INRA - French National Institute of Agronomical Research

Wheat Initiative launches its Strategic Research Agenda


To meet the expected 60% raise in demand for wheat by 2050, coordination of research and significant investments are needed to increase wheat sustainable production globally. The Wheat Initiative presented today its Strategic Research Agenda (SRA) to the G20 Agricultural Chief Scientists gathered in Turkey.

Wheat is a staple food worldwide and provides 20% of all calories and protein, both in developed and in less developed countries. However, between 1998 and 2013, demand exceeded production every other year. Hence, all wheat producing countries share an urgent need to increase yield potential, protect wheat from yield losses due to pests and diseases, maintain yield under highly variable climatic conditions and increase the sustainability of wheat production systems, so that enough wheat with adequate quality is produced. This will only be achieved if resources and capabilities are built to support cutting-edge research, breeding and agronomy in wheat and through knowledge exchange and capacity building in the wheat research global community.

To answer these challenges, the Wheat Initiative SRA identifies key research priorities for the short, medium and long term. It also lists outstanding game-changers that will revolutionise wheat breeding in the future, including: the availability of a fully assembled and annotated wheat reference genome sequence, the accessibility to wheat scientific data and analysis tools via a dedicated information system, the creation of new combinations of desirable alleles through new breeding techniques.

Hélène Lucas, International Scientific Coordinator of the Wheat Initiative explains: “The Wheat Initiative Strategic Research Agenda identifies research priorities that should be tackled at the international level through integrated or coordinated action. It provides a framework for public and private researchers, funders and policy-makers to work together and answer the challenge to sustainably increase wheat production and contribute to global food security”.

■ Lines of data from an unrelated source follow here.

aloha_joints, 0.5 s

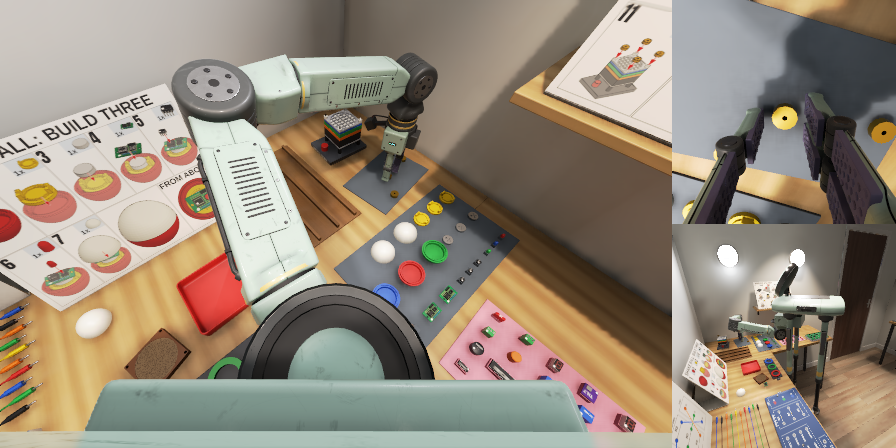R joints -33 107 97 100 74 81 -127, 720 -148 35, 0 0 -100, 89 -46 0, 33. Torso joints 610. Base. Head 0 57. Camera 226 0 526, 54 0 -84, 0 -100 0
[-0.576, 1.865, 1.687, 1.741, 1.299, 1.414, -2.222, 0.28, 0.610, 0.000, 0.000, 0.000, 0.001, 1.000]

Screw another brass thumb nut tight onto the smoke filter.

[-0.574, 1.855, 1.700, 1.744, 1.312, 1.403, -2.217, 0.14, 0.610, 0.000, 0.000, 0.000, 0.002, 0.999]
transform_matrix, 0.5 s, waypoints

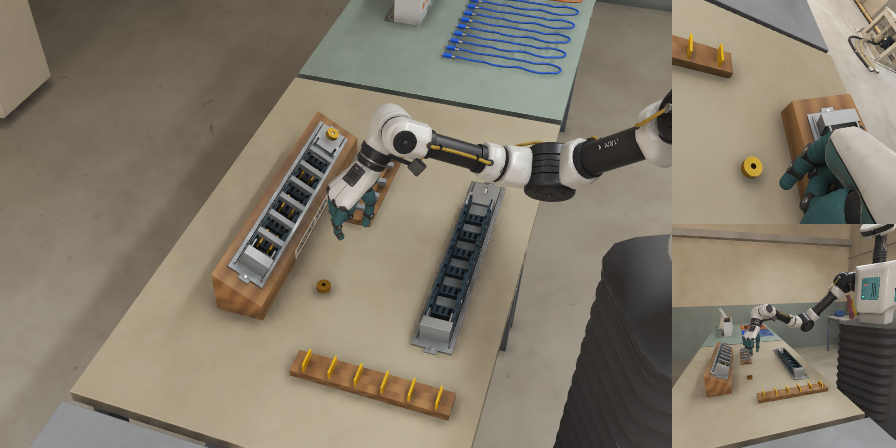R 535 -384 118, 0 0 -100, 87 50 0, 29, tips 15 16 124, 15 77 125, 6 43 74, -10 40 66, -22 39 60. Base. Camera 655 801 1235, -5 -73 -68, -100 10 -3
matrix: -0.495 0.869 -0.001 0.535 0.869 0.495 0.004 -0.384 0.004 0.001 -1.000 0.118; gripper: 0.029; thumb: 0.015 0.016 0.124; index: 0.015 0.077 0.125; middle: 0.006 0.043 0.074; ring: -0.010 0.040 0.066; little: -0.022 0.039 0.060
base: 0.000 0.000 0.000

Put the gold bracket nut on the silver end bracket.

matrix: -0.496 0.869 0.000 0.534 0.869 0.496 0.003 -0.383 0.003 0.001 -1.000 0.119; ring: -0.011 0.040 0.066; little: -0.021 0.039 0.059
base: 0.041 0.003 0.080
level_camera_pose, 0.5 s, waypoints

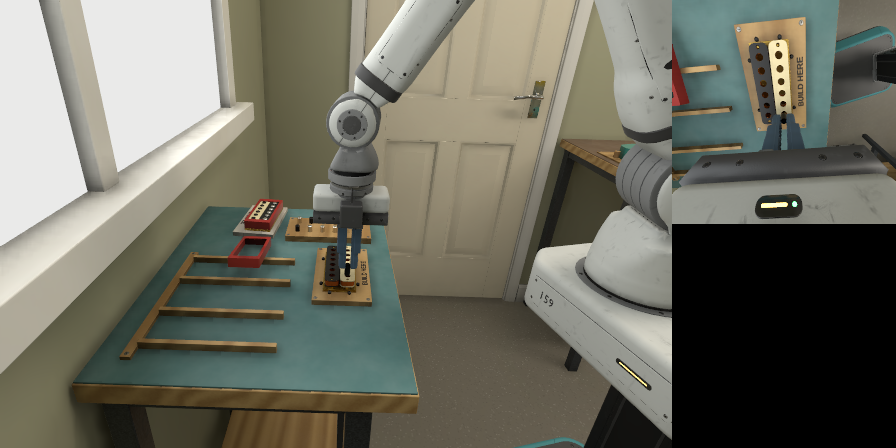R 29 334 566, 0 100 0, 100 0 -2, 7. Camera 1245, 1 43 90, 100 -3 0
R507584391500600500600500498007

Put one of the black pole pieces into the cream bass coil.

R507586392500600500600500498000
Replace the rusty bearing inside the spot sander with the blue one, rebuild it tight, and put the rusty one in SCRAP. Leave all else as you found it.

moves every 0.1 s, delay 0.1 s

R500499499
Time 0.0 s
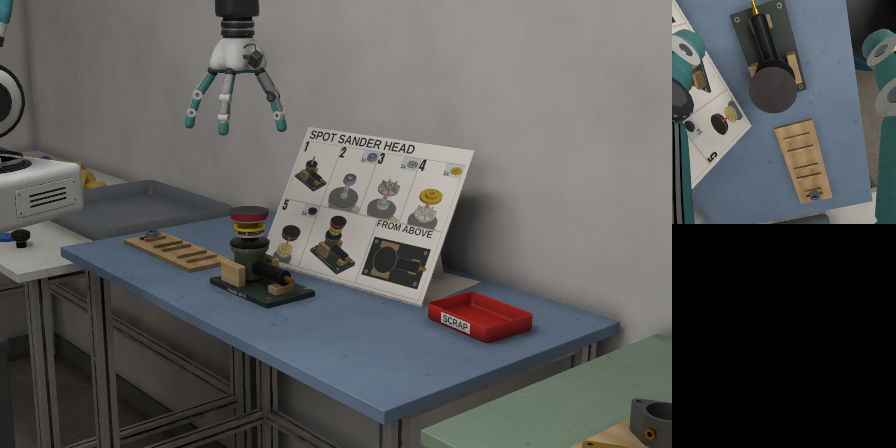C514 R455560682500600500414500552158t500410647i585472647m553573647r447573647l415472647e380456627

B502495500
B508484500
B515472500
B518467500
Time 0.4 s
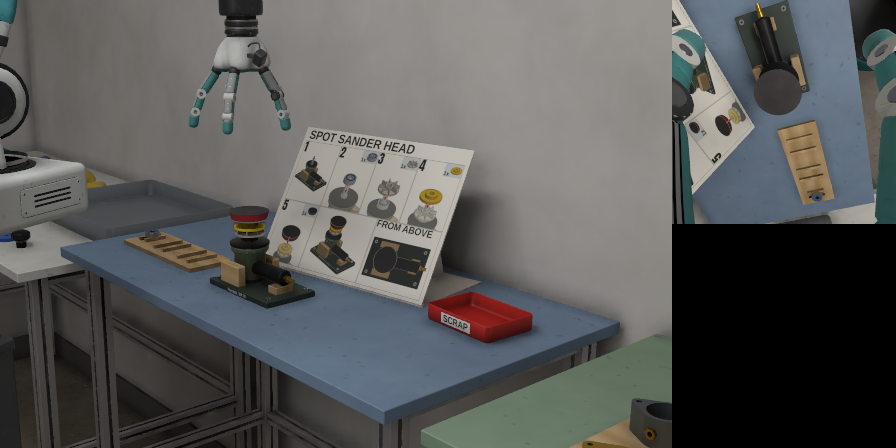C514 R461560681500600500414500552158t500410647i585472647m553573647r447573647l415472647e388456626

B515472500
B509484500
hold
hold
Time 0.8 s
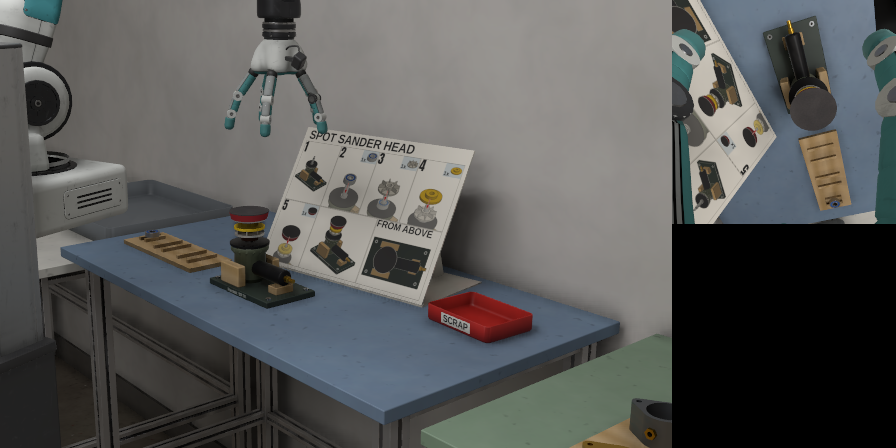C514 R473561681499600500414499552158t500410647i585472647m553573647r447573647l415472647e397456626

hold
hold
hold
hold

Steve Visscher, BBSRC Deputy Chief Executive and Chair of the Wheat Initiative Institutions’ Coordination Committee, adds: “The Wheat Initiative will create a dialogue among its members to define the initial priorities. The Institutions’ Coordination Committee will identify and develop a portfolio of mechanisms to facilitate the effective delivery of the SRA, including encouragement of active research collaborations, alignment of national, regional and company strategies to the SRA priorities, joint-funding mechanisms for international calls, as well as public-private cooperation frameworks.”

The SRA results from the work of the international public-private research community represented in the Wheat Initiative committees and Expert Working Groups. The Wheat Initiative is grateful to the support from many Stakeholders which took the opportunity to comment and improve the document via an open consultation on the challenges and priorities identified in the SRA.

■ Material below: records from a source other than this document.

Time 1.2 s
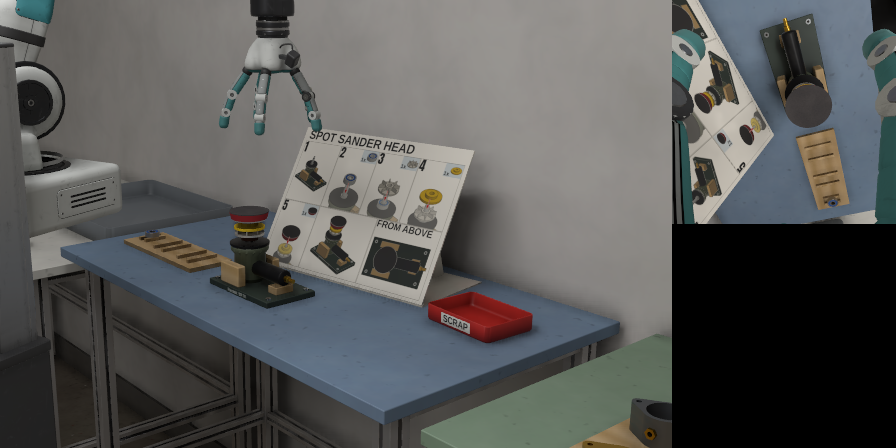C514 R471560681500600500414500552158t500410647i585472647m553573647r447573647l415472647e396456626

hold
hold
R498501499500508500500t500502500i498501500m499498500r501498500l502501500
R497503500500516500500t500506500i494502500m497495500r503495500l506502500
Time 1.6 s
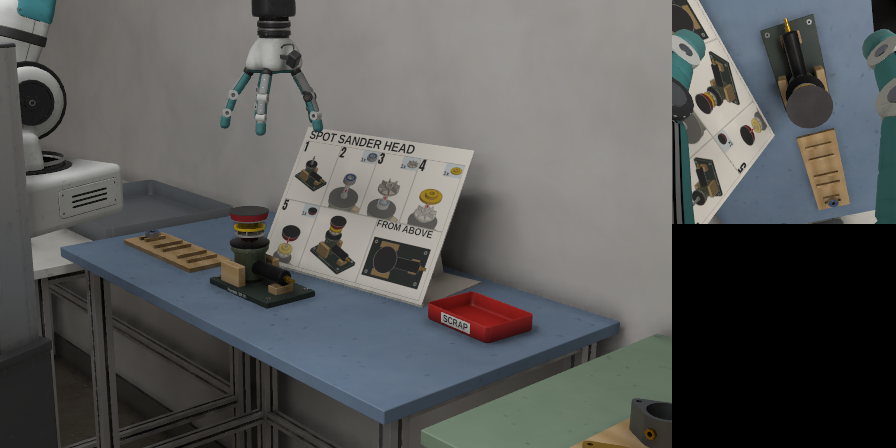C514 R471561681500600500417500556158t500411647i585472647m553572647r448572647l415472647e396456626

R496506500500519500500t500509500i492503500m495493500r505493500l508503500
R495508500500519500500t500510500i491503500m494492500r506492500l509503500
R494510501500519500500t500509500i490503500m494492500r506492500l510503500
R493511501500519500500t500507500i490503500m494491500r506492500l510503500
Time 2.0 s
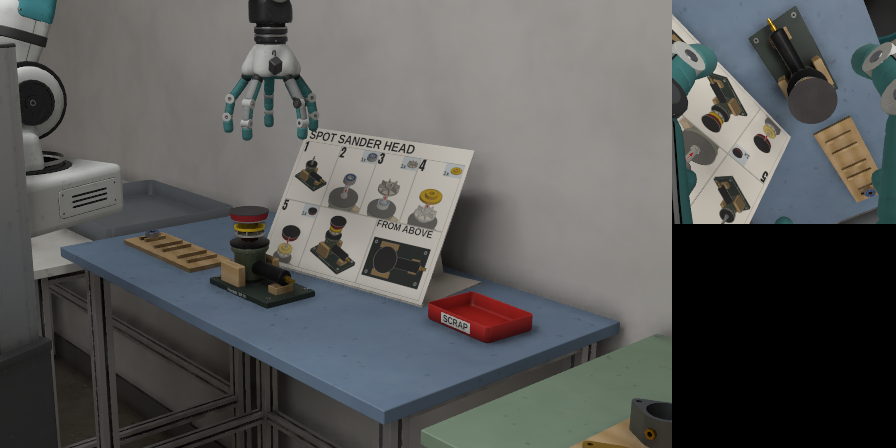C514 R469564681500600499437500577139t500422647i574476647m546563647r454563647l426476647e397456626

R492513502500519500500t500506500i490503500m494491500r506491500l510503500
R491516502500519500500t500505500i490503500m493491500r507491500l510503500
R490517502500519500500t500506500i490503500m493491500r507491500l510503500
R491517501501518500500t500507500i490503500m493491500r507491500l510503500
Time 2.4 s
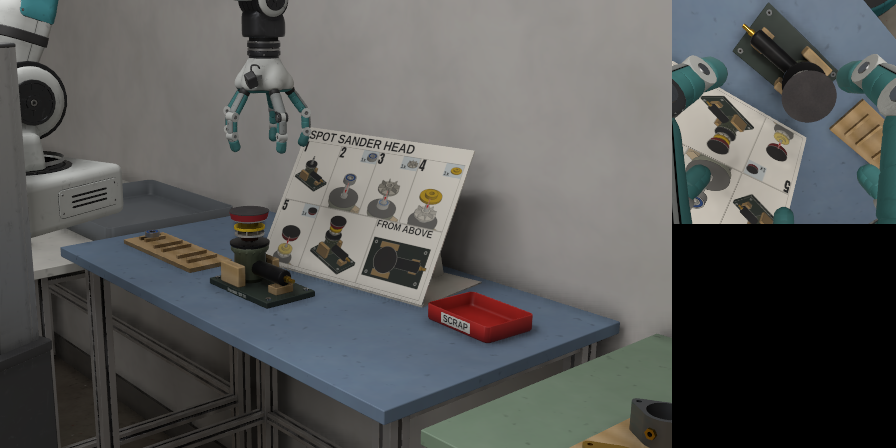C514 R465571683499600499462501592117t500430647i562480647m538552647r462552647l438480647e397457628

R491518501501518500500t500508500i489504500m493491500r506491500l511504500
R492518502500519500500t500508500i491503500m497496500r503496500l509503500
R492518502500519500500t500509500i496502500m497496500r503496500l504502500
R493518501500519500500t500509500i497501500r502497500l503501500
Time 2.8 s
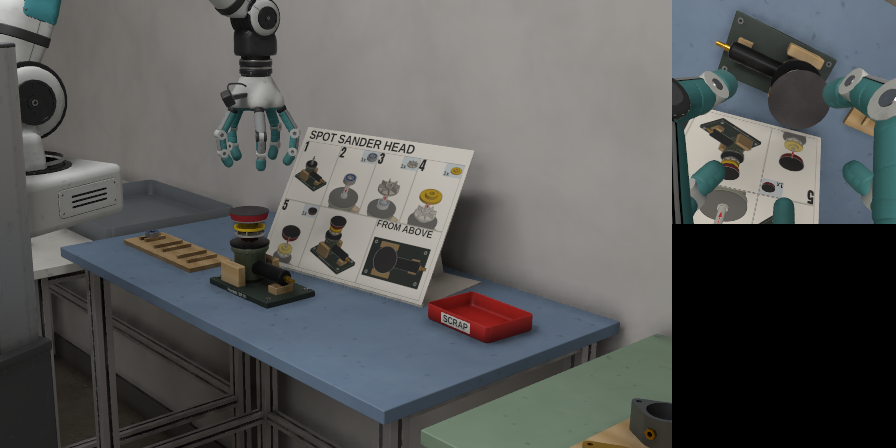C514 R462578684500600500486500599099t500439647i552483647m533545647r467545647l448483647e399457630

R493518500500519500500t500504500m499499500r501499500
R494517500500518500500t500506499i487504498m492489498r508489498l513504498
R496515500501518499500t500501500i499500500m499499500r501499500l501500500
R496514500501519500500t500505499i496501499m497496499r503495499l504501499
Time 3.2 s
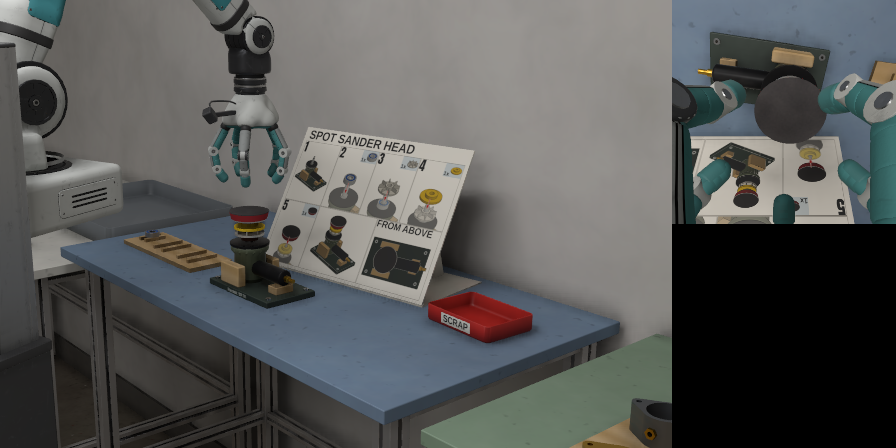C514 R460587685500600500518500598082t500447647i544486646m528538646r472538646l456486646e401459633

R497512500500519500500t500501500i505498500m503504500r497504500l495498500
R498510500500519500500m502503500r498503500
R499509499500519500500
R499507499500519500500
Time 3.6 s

About the Wheat Initiative:

The Wheat Initiative was established in 2011 as part of the Action Plan of the G20 Ministries of Agriculture. It currently brings together 16 countries, 2 CGIAR Centres and 9 private breeding companies. It aims at coordinating international research efforts on wheat and at providing opportunities for an increased and more efficient utilisation of resources through alignment of national and regional activities and pooling of resources. For additional information visit:

About wheat:

With around 220 million hectares planted annually, wheat is the most widely cultivated cereal in the world. 85% of wheat is produced in only 10 countries/regions, with the EU-28, China and India contributing to 50% of it. 70% of the 700 million tons produced annually are used for human consumption and wheat provides around 20% of global calories and protein of the human diet. Wheat is a staple food for around 3 billion people including 1.2 billion poor. Stable and reliable wheat production and the maintenance of prices at an affordable level are therefore paramount for global food security and political stability.